Bind the new spice, cinnamon, bay spice, unpeeled garlic and cumin in a spice bag (**). Heat the clear soup in a saucepan, add the diced onion, chickpeas, celery and carrot slices, the spice bag and the Parmesan rind and cook for ten to fifteen minutes. Remove the spice bag and the Parmesan rind one more time.
Remove 1/3 of the soup mixture with a skimmer. Stir the mascarpone into the soup and finely blend the soup with a hand blender. Add the vegetables one more time and season the soup with salt and cayenne pepper.
To serve, toast the salsicce in a frying pan in the olive oil over low heat on all sides, slice diagonally and divide evenly among preheated soup plates.
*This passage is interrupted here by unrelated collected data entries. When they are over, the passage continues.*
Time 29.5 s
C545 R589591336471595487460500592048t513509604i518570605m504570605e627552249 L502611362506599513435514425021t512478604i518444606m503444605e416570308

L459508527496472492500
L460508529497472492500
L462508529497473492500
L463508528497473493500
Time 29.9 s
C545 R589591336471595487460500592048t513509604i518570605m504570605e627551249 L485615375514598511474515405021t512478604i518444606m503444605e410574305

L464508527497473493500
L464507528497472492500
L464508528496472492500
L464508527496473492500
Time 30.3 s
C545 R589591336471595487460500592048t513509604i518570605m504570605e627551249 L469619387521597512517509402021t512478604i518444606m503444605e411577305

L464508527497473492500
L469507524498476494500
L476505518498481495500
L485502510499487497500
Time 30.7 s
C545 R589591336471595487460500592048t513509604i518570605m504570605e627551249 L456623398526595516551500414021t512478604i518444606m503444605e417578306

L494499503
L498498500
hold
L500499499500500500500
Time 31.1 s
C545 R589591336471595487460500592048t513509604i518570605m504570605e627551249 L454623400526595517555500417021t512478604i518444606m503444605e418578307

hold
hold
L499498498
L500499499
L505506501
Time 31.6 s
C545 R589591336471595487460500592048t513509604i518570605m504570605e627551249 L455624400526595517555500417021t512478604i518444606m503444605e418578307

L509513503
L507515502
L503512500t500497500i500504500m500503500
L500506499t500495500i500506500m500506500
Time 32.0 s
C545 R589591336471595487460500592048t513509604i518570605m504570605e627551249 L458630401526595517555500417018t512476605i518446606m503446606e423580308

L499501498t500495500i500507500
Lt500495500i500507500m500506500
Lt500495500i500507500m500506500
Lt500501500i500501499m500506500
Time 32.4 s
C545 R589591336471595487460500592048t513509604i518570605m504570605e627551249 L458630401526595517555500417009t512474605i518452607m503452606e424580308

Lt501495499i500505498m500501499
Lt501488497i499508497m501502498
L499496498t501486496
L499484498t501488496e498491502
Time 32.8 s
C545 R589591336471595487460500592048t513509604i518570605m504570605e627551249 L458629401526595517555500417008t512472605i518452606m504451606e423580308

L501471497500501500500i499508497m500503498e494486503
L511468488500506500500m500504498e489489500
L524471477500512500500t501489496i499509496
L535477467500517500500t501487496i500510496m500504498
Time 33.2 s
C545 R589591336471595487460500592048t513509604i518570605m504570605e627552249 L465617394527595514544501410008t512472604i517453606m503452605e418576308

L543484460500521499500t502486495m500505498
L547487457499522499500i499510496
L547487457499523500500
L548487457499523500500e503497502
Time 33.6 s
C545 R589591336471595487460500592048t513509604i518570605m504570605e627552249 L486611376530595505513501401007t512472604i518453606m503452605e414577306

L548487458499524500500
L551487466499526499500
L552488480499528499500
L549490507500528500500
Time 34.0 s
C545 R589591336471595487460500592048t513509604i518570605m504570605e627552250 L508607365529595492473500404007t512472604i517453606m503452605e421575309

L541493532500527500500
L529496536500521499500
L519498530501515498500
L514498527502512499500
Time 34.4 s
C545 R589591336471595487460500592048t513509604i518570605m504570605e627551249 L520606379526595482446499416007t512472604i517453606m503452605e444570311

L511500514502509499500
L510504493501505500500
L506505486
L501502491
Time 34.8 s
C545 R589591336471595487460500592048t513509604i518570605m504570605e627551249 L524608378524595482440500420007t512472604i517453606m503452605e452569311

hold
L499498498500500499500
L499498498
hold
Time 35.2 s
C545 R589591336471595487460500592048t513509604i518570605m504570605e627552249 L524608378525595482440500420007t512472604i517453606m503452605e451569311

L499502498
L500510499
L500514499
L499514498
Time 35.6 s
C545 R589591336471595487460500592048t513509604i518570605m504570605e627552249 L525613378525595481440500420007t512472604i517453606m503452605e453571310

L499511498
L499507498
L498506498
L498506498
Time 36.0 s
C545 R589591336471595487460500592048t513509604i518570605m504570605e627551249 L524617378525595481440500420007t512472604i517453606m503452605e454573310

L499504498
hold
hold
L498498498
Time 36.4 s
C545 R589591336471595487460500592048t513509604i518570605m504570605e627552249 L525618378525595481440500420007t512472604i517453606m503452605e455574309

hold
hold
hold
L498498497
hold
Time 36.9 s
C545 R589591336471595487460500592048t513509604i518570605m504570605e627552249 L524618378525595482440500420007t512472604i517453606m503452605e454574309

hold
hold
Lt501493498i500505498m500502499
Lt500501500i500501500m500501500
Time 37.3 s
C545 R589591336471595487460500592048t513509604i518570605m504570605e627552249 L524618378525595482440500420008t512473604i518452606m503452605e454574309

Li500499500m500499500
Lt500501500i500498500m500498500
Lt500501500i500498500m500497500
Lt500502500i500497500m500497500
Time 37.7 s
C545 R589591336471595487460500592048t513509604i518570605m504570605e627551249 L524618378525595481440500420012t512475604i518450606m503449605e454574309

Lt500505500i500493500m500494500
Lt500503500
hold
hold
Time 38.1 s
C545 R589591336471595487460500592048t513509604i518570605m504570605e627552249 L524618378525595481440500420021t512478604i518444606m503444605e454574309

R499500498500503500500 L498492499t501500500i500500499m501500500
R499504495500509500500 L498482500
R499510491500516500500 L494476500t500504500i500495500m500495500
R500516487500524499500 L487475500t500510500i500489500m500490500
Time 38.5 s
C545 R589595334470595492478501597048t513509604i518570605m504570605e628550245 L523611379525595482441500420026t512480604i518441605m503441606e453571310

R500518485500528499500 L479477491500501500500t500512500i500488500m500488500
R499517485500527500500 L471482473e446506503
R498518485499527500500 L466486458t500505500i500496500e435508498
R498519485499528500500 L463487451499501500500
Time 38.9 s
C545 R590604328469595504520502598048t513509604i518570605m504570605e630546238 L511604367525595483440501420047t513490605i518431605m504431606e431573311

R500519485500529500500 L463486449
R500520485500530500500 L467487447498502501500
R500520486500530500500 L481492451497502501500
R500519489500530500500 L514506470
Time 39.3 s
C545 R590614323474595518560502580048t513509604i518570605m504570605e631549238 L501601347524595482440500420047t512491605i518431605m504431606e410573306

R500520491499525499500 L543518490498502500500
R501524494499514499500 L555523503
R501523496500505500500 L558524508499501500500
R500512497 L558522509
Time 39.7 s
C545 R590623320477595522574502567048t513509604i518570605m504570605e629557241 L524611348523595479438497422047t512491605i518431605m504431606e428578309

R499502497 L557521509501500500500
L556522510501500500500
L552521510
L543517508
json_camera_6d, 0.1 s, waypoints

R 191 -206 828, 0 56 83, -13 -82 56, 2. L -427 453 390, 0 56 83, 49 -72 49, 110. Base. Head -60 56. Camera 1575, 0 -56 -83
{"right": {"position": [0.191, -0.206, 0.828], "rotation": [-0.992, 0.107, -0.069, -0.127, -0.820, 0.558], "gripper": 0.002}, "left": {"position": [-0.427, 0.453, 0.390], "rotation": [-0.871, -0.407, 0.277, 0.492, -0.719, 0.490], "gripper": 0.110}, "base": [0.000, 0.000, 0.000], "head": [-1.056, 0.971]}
Pour the chickpea soup over it Form and grind pepper coarsely over it.
(*) If you cook the soup with dried chickpeas, they must be soaked covered with water for one night and then cooked until soft in about three hours. Then process as described above. For the 700g canned chickpeas, you will need 350g dried chickpeas.
(**) Spice bags are used when you have several spices that should be repeatedly removed from the dish. In the past, the spices were tied in a piece of gauze cloth. Today, it is more common to use disposable tea filters that are closed with a clip, or tea eggs.